3. For the initial treatment of myeloid tumors, the diagnosis was made through peripheral blood and bone marrow examinations and exclusion tests (according to the fifth edition of the WHO and ICC consensus） :

   3.1 MDS (IPSS-R/IPSS-M at high risk or above; or complex karyotype/alone -5/-5q, -7/-7q, i (17q), inv (3)/t(3;3); Or bone marrow blasts ≥10%; 3.2 AML (bone marrow/peripheral blood blasts ≥20%; and high-risk cytogenetic or molecular abnormalities exist); 3.3 MPN (High risk score above threat; or presence of any one of ASXL1, SRSF2, EZH2, IDH1/2, or U2AF1 gene mutations; or bone marrow blasts ≥10%); 3.4 MDS/MPN (IPSS-R high-risk or above; or bone marrow blast granulocytes ≥10%).

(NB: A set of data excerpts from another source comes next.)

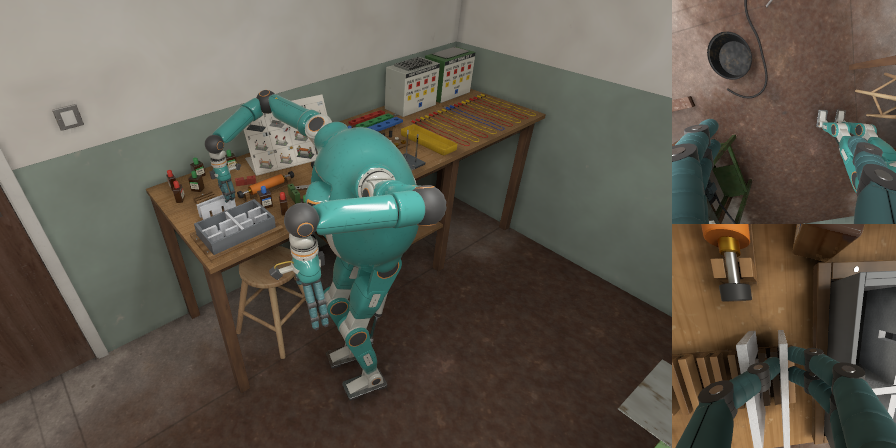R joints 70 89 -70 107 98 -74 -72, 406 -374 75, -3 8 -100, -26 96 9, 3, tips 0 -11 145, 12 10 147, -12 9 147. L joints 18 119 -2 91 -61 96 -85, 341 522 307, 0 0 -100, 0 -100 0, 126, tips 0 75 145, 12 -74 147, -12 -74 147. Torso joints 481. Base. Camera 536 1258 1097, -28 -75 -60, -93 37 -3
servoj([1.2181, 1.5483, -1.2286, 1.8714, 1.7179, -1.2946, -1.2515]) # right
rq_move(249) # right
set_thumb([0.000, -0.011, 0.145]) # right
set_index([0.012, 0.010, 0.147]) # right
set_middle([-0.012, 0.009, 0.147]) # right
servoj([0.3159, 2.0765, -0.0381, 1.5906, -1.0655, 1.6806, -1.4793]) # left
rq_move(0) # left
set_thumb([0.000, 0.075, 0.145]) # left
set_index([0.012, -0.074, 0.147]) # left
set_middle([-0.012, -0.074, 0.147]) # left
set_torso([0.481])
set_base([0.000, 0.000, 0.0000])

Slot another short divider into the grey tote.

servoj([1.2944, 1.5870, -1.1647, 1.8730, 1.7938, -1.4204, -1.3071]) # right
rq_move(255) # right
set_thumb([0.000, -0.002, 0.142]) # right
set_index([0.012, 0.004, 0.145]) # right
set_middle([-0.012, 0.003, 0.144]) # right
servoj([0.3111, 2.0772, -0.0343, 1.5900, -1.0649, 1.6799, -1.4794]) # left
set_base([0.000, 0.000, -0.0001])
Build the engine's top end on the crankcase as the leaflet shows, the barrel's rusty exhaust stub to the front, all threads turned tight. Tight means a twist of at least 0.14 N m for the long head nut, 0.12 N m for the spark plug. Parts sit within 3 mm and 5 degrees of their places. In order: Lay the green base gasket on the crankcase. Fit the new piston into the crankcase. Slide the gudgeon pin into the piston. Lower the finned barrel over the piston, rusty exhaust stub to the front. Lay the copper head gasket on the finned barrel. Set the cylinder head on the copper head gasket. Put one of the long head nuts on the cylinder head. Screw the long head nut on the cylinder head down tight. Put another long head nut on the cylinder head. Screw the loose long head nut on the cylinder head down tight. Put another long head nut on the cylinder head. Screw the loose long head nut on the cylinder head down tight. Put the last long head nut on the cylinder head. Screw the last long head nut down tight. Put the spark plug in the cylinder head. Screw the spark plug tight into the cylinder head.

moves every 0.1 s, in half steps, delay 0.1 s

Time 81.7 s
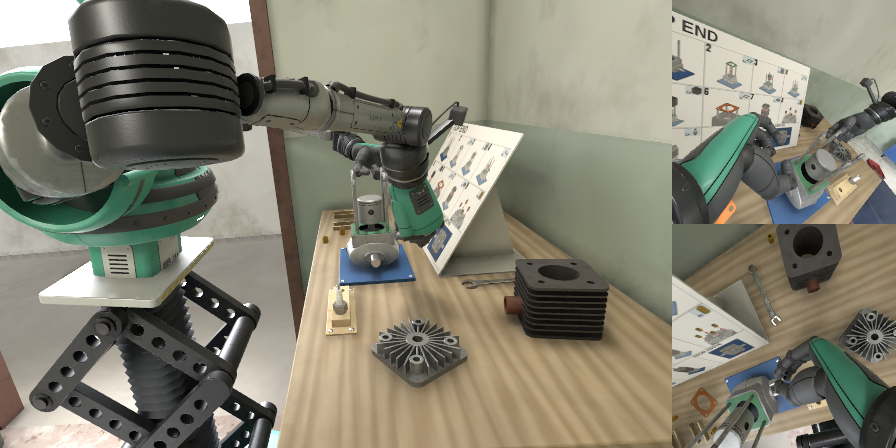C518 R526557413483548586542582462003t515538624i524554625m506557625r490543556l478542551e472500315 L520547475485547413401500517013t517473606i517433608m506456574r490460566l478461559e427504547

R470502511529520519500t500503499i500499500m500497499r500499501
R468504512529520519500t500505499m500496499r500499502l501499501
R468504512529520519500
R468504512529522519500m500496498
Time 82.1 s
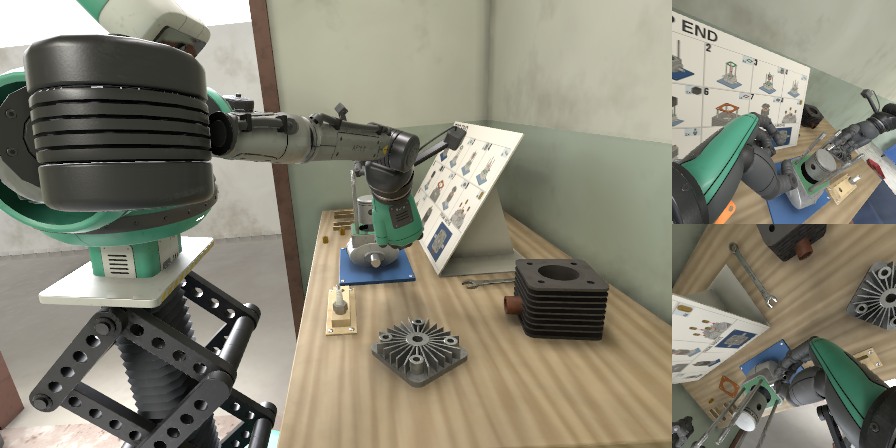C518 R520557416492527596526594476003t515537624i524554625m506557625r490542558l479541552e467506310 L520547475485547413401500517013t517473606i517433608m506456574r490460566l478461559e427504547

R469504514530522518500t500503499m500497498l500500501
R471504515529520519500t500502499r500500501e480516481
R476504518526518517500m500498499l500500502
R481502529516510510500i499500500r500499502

4. Voluntarily join this study, sign the informed consent form with good compliance, and be willing to cooperate with regular follow-ups for efficacy evaluation and side effect monitoring.
5. Before treatment, the patient's total bilirubin (TBIL) was less than 1.5 times the upper limit of the normal value (ULN), and the alanine aminotransferase (ALT) and aspartate aminotransferase (AST) were less than 3 times the ULN.
6. ECOG score ≤2 points.

Exclusion Criteria:

1. Patients who have transplant plans within three months;
2. All laboratory or clinical records of HIV infection, previous clinical history of hepatitis C, previous hepatitis B infection, or evidence of active hepatitis during screening. Laboratory tests during the screening period suggest hepatitis C infection or hepatitis B infection. (Defined as a positive HBsAg test. Additionally, if the HBsAg test is negative but HBcAb is positive, regardless of the HBsAb status, HBV DNA testing is required. If it is positive, the subject should be excluded.)
3. Suffering from mental disorders or other conditions and unable to cooperate with the requirements of research, treatment and monitoring;
4. Pregnant patients or those who cannot take appropriate contraceptive measures during the treatment period;
5. Those suspected of being allergic to the experimental drug or any of its excipients;

6. Active heart disease is defined as one or more of the following:

   ① A history of uncontrolled or symptomatic angina pectoris;

   ② Myocardial infarction less than 6 months from the time of enrollment in the study;

   ③ There is a history of arrhythmia that requires drug treatment or has severe clinical symptoms;

   ④ Uncontrolled or symptomatic congestive heart failure (NYHA grade 2)

   ⑤ The ejection fraction is lower than the lower limit of the normal range.

7. Patients who the researchers consider unsuitable to participate in this trial, such as those whose safety or compliance with the study procedures may be affected by any other medical, social or psychological factors.